OK, I'll try that. Like I said, I basically just ran the codecs with
everything at default.
>> I am not, however, seeing the reputed "massive" difference in image
>> quality.
>
> Not in image quality. In quality/size ratio. Try lowering the bitrate
> for all the codecs (trying to keep all the resulting file sizes about
> the same) and until you start seeing significant differences.
Well, all the files came out almost exactly the same size, as you can
see. (And given the same average bitrate, you'd expect that.)

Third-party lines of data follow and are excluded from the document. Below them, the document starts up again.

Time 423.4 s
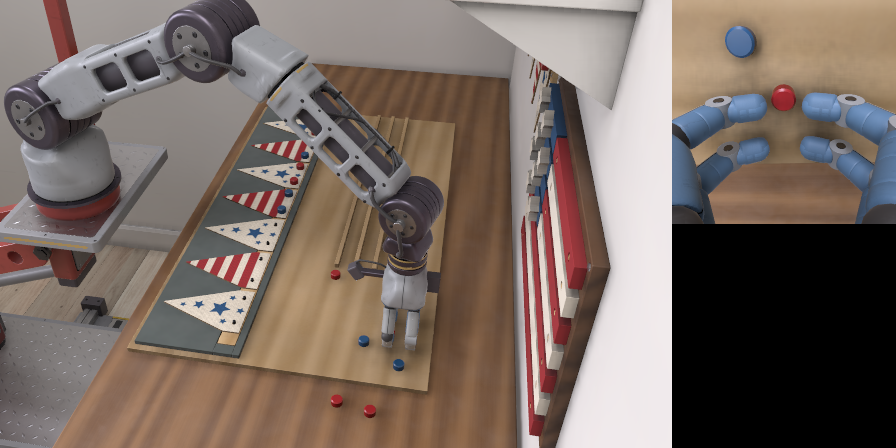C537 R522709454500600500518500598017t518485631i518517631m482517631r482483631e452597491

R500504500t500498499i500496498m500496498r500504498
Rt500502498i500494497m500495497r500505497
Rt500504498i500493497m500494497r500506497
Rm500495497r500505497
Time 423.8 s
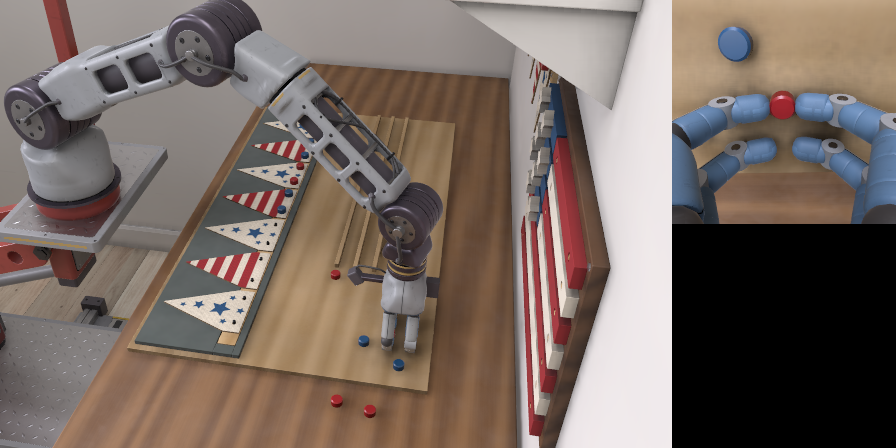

In the dying minutes of last night, I quickly tried using a different
video, and got radically different results. I think my test video is
just too easy to compress. (It's 80% black pixels, and 20% green pixels
of varying brightness.) So I think I should rerun my experiment on a
harder video.
The slightly weird thing is that if I play back, say, a DivX video in
WMP, there are a small amount of visual artifacts. But if I take the
DivX video and use Virtual Dub to decompress it to an uncompressed AVI
and then play that in WMP, I get slightly different visual artifacts... WTF?
(Also, as I mentioned, this happens with "lossless" codecs. When I play,
say, a Huffyuv video in WMP, it looks very slightly fuzzy, and the black
becomes dark grey. But if I decompress it and play the decompressed
version, it looks perfect again. Very odd...)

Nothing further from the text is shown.